Welcome to PyramidSWARM, a distributed AI-powered video generation system using the PyramidFlow model. This repository sets up a controller-worker architecture to process large-scale inference tasks across multiple GPUs, making it perfect for scalable AI workloads.
- Distributed Inference: Use one controller node and multiple worker nodes to split and process video generation tasks efficiently across multiple GPUs.
- Powered by PyTorch: Leverages PyTorch 2.4.1 with CUDA 12.4 and cuDNN 9 for optimized GPU computation.
- Gradio Interface: A simple web interface for interacting with the system, allowing you to submit prompts and customize inference parameters.
- Tagging and Metadata: Automatically adds tags and metadata to generated outputs.
- Docker and Docker Compose installed on your system.
- NVIDIA GPU drivers and CUDA support for running PyTorch with GPU acceleration.
- (Optional) Access to multiple machines for distributed workloads.
-
Clone the repository:
git clone https://github.com/djstompzone/PyramidSWARM.git cd PyramidSWARM
-
Build and run the containers:
docker-compose up --build
Once the system is running, visit the Gradio interface and enter your desired prompt and settings, such as:
- Resolution (High or Low)
- Temperature (Slider between 1-31)
- Guidance Scale (Slider between 1-15)
- Frames Per Second (Slider between 8-24)
The backend system will distribute the task across the available worker nodes, process it, and return the generated video.
- Gradio Frontend: A user-facing web interface to interact with PyramidSWARM.
- Controller Node: Coordinates the inference tasks and distributes them to the worker nodes.
- Worker Nodes: Perform the actual AI processing and send results back to the controller.
- Redis: Used for managing task queues and coordinating the workload.
graph TD;
Gradio-->Controller;
Controller-->Worker1;
Controller-->Worker2;
Controller-->Worker3;
Controller-->Worker4;
Worker1-->Redis;
Worker2-->Redis;
Worker3-->Redis;
Worker4-->Redis;
Controller-->Redis;
This Mermaid diagram outlines the architecture of PyramidSWARM:
- Gradio handles user input and sends inference tasks to the Controller.
- The Controller splits tasks and assigns them to multiple Worker nodes.
- Redis helps manage the task queue, and all nodes interact with it for coordination.
- Controller Node: Distributes tasks and aggregates results.
- Worker Nodes: Perform inference tasks using the PyramidFlow model.
- Redis: Provides task management and job queuing.
- Gradio Frontend: Exposes the interface on port
7860
.
ROLE=controller
: Designates a container as the controller node.ROLE=worker
: Designates a container as a worker node.CUDA_VISIBLE_DEVICES
: Specifies which GPU to use for each container.
You can modify default inference parameters like num_inference_steps
, guidance_scale
, and more in the Gradio interface or by editing the /app/worker.py
file.
If you need more worker nodes, simply add more services to the docker-compose.yml
and update the worker_addresses
in controller.py
to include them.
Join the StompSec community for discussions, support, and collaboration:
- GitHub: https://github.com/djstompzone/PyramidSWARM
- Discord: https://discord.stomp.zone
This project is licensed under the MIT License.
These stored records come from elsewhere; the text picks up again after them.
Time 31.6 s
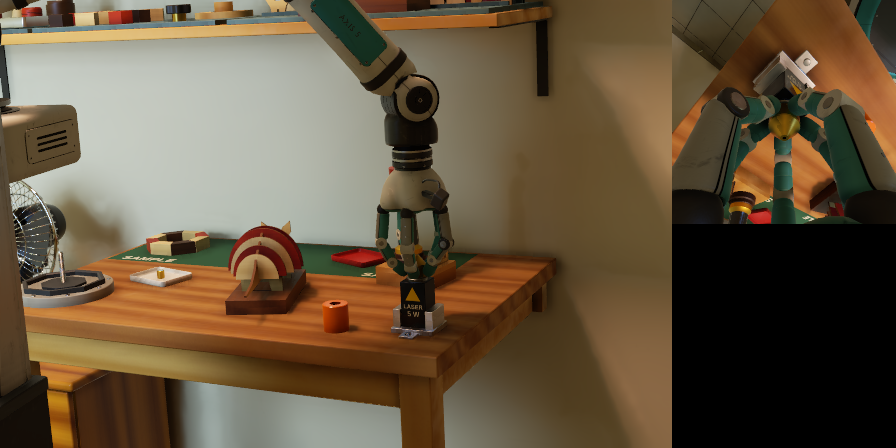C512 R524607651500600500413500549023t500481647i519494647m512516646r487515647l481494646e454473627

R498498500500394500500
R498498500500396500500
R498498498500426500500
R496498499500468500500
See the LICENSE file for details.
PyramidSWARM can be deployed on various cloud platforms, giving you access to powerful GPU resources for distributed AI workloads. Here are general steps for deploying the system using cloud providers for GPU rentals and container hosting services.
Many platforms offer GPU rental services that allow you to run GPU-accelerated workloads on virtual machines. You can deploy PyramidSWARM on these platforms to leverage high-performance GPUs.
-
Create a Docker Image:
- Build your Docker image locally using the existing Dockerfiles. Tag the image appropriately.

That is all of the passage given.